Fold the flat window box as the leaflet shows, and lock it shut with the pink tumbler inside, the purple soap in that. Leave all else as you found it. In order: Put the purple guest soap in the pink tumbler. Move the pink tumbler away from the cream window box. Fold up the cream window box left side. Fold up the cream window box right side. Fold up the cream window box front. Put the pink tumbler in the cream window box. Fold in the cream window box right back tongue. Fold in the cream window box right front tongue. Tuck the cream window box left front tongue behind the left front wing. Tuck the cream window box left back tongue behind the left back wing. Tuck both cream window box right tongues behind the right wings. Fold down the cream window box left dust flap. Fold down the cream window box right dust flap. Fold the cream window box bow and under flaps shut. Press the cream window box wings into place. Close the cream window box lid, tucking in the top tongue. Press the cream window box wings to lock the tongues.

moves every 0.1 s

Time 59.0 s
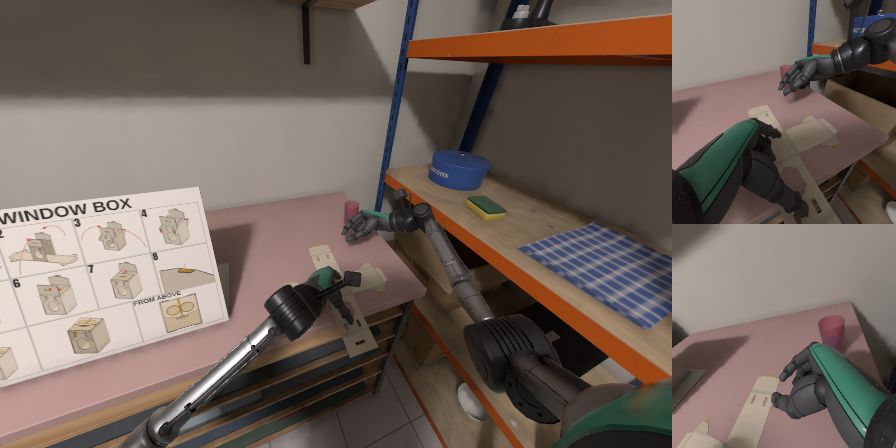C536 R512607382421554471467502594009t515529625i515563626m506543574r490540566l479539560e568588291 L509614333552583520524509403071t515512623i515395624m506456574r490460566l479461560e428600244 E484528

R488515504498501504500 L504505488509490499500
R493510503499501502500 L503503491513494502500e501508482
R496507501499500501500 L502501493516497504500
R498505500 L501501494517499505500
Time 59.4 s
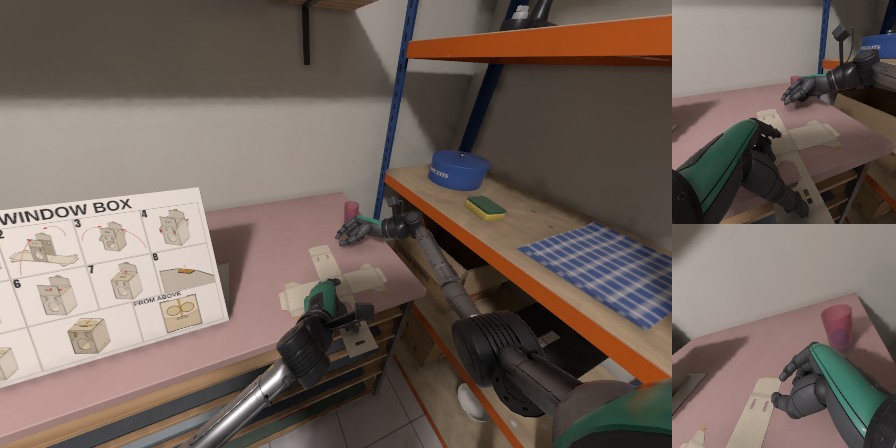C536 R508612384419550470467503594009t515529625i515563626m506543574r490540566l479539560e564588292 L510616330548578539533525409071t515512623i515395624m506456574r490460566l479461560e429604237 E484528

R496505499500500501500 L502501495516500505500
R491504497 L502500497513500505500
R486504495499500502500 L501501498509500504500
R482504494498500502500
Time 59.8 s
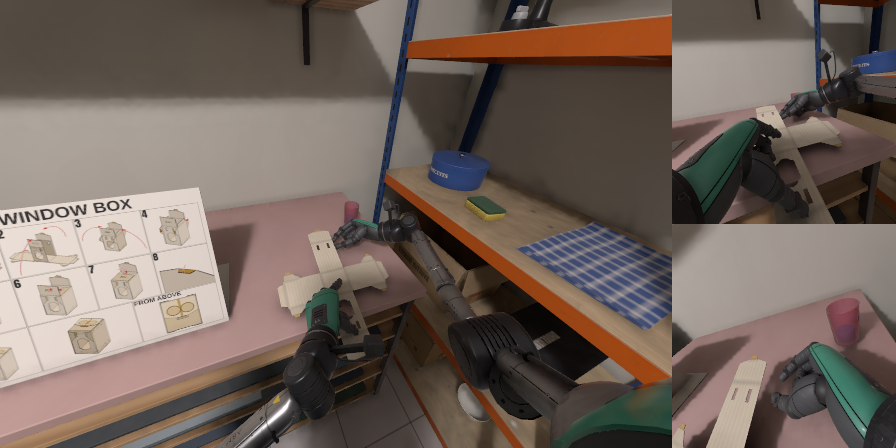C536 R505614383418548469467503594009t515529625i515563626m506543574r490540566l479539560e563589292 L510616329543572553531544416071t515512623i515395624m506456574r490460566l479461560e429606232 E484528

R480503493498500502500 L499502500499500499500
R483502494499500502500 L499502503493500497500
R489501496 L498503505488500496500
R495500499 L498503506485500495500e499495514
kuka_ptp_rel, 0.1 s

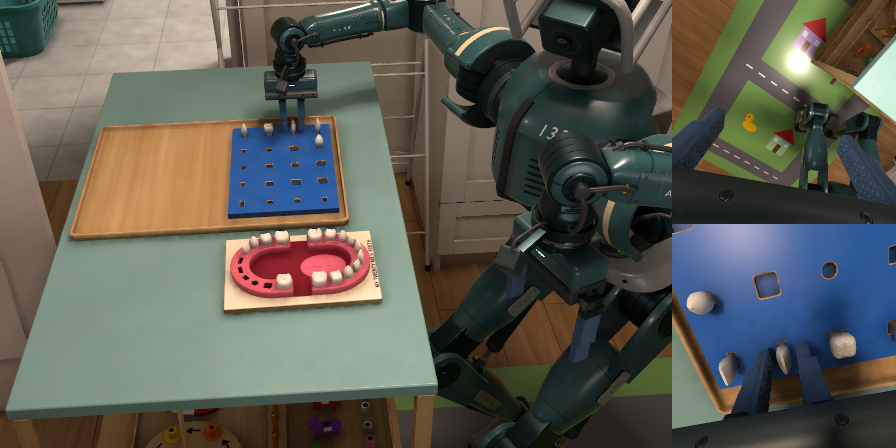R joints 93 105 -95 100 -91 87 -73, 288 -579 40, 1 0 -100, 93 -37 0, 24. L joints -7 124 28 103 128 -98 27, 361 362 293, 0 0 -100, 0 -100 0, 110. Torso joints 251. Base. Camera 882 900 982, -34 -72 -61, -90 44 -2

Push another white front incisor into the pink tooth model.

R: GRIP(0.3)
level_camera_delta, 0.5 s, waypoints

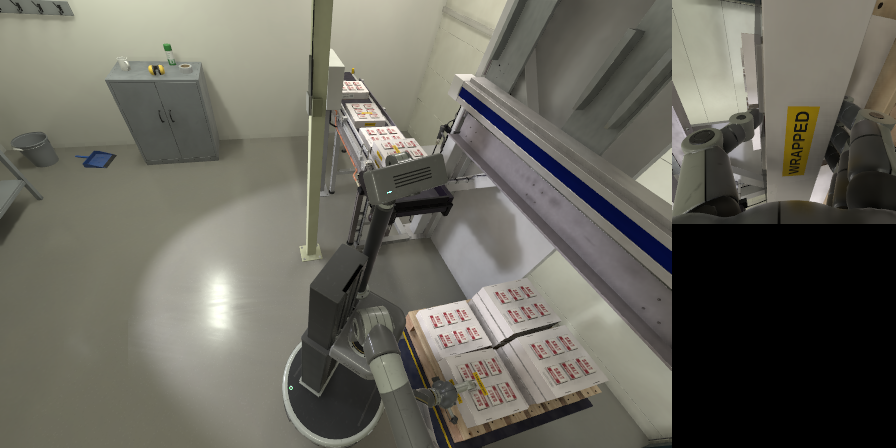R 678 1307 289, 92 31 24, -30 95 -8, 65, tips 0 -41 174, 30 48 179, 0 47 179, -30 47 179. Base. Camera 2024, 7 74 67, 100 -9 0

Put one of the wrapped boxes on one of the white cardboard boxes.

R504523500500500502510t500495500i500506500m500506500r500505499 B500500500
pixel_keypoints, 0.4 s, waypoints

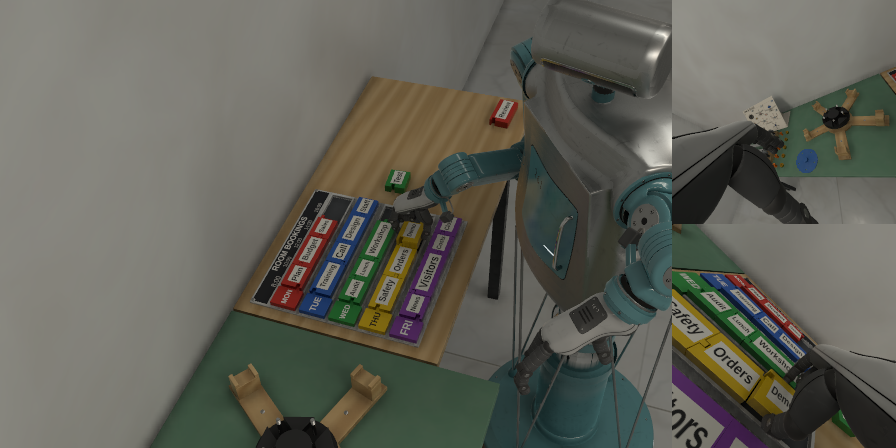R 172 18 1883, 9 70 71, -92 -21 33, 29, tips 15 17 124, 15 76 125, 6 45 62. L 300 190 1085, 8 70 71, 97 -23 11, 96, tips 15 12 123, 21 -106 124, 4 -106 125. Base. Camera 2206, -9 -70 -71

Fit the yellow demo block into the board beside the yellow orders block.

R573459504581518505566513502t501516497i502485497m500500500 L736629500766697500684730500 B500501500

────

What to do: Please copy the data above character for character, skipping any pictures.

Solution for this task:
Fold the flat window box as the leaflet shows, and lock it shut with the pink tumbler inside, the purple soap in that. Leave all else as you found it. In order: Put the purple guest soap in the pink tumbler. Move the pink tumbler away from the cream window box. Fold up the cream window box left side. Fold up the cream window box right side. Fold up the cream window box front. Put the pink tumbler in the cream window box. Fold in the cream window box right back tongue. Fold in the cream window box right front tongue. Tuck the cream window box left front tongue behind the left front wing. Tuck the cream window box left back tongue behind the left back wing. Tuck both cream window box right tongues behind the right wings. Fold down the cream window box left dust flap. Fold down the cream window box right dust flap. Fold the cream window box bow and under flaps shut. Press the cream window box wings into place. Close the cream window box lid, tucking in the top tongue. Press the cream window box wings to lock the tongues.

moves every 0.1 s

Time 59.0 s
C536 R512607382421554471467502594009t515529625i515563626m506543574r490540566l479539560e568588291 L509614333552583520524509403071t515512623i515395624m506456574r490460566l479461560e428600244 E484528

R488515504498501504500 L504505488509490499500
R493510503499501502500 L503503491513494502500e501508482
R496507501499500501500 L502501493516497504500
R498505500 L501501494517499505500
Time 59.4 s
C536 R508612384419550470467503594009t515529625i515563626m506543574r490540566l479539560e564588292 L510616330548578539533525409071t515512623i515395624m506456574r490460566l479461560e429604237 E484528

R496505499500500501500 L502501495516500505500
R491504497 L502500497513500505500
R486504495499500502500 L501501498509500504500
R482504494498500502500
Time 59.8 s
C536 R505614383418548469467503594009t515529625i515563626m506543574r490540566l479539560e563589292 L510616329543572553531544416071t515512623i515395624m506456574r490460566l479461560e429606232 E484528

R480503493498500502500 L499502500499500499500
R483502494499500502500 L499502503493500497500
R489501496 L498503505488500496500
R495500499 L498503506485500495500e499495514
kuka_ptp_rel, 0.1 s

R joints 93 105 -95 100 -91 87 -73, 288 -579 40, 1 0 -100, 93 -37 0, 24. L joints -7 124 28 103 128 -98 27, 361 362 293, 0 0 -100, 0 -100 0, 110. Torso joints 251. Base. Camera 882 900 982, -34 -72 -61, -90 44 -2

Push another white front incisor into the pink tooth model.

R: GRIP(0.3)
level_camera_delta, 0.5 s, waypoints

R 678 1307 289, 92 31 24, -30 95 -8, 65, tips 0 -41 174, 30 48 179, 0 47 179, -30 47 179. Base. Camera 2024, 7 74 67, 100 -9 0

Put one of the wrapped boxes on one of the white cardboard boxes.

R504523500500500502510t500495500i500506500m500506500r500505499 B500500500
pixel_keypoints, 0.4 s, waypoints

R 172 18 1883, 9 70 71, -92 -21 33, 29, tips 15 17 124, 15 76 125, 6 45 62. L 300 190 1085, 8 70 71, 97 -23 11, 96, tips 15 12 123, 21 -106 124, 4 -106 125. Base. Camera 2206, -9 -70 -71

Fit the yellow demo block into the board beside the yellow orders block.

R573459504581518505566513502t501516497i502485497m500500500 L736629500766697500684730500 B500501500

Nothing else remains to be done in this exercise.